Editor's Note: This article originally appeared on Business Insider.

Iran is considering assassinating the U.S. ambassador to South Africa as revenge for the U.S. killing of top general Qasem Soleimani in January, Politico reported, citing officials familiar with the matter.

U.S. intelligence has been aware of the threats against Lana Marks since the spring, but found that the threats had become more “specific” in recent weeks, the report said.

Marks was nominated to the role by President Donald Trump in 2018 and was sworn in last October.

A U.S. government official who spoke to Politico said that Marks has been aware of the threat as part of intelligence community protocol, and that Iran's embassy in Pretoria, South Africa, is involved in the plot against her.

The intelligence was also included in the CIA's classified World Intelligence Review, which reaches security officials, according to Politico.
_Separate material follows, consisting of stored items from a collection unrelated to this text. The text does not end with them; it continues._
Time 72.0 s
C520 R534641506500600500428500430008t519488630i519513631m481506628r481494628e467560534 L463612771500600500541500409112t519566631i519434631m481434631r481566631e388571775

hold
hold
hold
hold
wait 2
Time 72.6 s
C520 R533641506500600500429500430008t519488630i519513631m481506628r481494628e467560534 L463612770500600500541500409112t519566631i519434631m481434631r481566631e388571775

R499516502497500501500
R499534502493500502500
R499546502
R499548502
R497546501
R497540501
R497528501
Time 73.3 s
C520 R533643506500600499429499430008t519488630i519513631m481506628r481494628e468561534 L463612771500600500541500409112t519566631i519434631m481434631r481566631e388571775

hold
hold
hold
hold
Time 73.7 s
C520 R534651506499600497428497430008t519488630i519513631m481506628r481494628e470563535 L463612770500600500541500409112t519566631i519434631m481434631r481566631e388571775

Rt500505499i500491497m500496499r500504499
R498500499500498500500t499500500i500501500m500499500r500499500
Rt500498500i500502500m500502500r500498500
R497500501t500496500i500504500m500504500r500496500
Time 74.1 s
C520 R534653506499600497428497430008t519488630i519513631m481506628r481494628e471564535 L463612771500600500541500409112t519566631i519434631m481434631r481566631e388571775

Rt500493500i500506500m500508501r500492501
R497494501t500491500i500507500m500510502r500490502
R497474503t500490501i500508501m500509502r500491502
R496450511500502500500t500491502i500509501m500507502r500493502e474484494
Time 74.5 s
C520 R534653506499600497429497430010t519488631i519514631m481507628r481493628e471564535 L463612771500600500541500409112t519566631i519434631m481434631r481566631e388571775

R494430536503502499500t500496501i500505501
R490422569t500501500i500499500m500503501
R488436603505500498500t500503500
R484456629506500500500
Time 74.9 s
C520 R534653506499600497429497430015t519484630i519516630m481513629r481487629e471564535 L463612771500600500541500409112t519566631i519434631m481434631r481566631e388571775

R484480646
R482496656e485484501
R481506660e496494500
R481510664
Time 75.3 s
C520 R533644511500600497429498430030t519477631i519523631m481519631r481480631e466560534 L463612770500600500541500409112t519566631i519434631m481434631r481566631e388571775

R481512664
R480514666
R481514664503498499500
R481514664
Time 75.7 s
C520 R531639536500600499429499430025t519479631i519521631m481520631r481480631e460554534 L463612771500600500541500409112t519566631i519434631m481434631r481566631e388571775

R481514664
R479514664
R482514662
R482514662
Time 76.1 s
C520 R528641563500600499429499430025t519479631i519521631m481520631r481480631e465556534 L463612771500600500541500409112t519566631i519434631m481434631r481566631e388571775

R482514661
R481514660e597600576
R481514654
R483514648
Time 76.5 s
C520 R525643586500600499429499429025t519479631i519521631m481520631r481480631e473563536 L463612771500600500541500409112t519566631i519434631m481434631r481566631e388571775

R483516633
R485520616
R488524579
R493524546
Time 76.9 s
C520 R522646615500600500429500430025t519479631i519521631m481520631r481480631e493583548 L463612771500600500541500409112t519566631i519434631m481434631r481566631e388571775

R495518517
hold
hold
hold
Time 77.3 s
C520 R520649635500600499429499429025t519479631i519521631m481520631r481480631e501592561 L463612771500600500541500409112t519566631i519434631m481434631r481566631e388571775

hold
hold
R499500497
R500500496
Politico reported that the intelligence community remains unsure as to why Iran had focused on Marks.

However, the government official told the outlet that Marks' relationship with Trump may have been a factor as to why she was singled out as a target.

Marks was a handbag designer and a member of his Mar-a-Lago club before she was selected as ambassador, and has known Trump for more than two decades, Politico reported.

Iran's network of operatives in South Africa may also have been a factor in selecting Marks, Politico reported.

The State Department, CIA, and Office of the Director of National Intelligence all declined to comment to Politico.

The National Security Council, Iran's mission at the United Nations, and South African Embassy in Washington, DC did not respond to Politico's requests for comment.

Soleimani, who led Iran's Revolutionary Guard Corps, was killed by a U.S. drone strike in Baghdad, Iraq, on January 3, 2020.

He was revered by many in Iran, and his death pushed the U.S. and Iran close to war earlier this year.

Iran vowed revenge on the U.S. after his death, with experts saying the country could target US diplomats as part of its retaliation.

Days after Soleimani's death, Iran launched ballistic missiles at U.S. forces in Iraq, with the U.S. later saying that more than 100 US service members were diagnosed with traumatic brain injuries after the attack.

Trump had justified the killing by claiming that Soleimani was an “imminent threat.” But leaked U.S. intelligence in the days after Soleimani's death suggested that those threats were exaggerated, or even nonexistent.

U.S. allies like the UK and Germany had criticized the strike. And in July, the UN's top human rights investigator said the U.S. broke international law by killing Soleimani.

The attack on Soleimani came after tensions had been rising between the two countries, and was considered a major escalation of their conflict.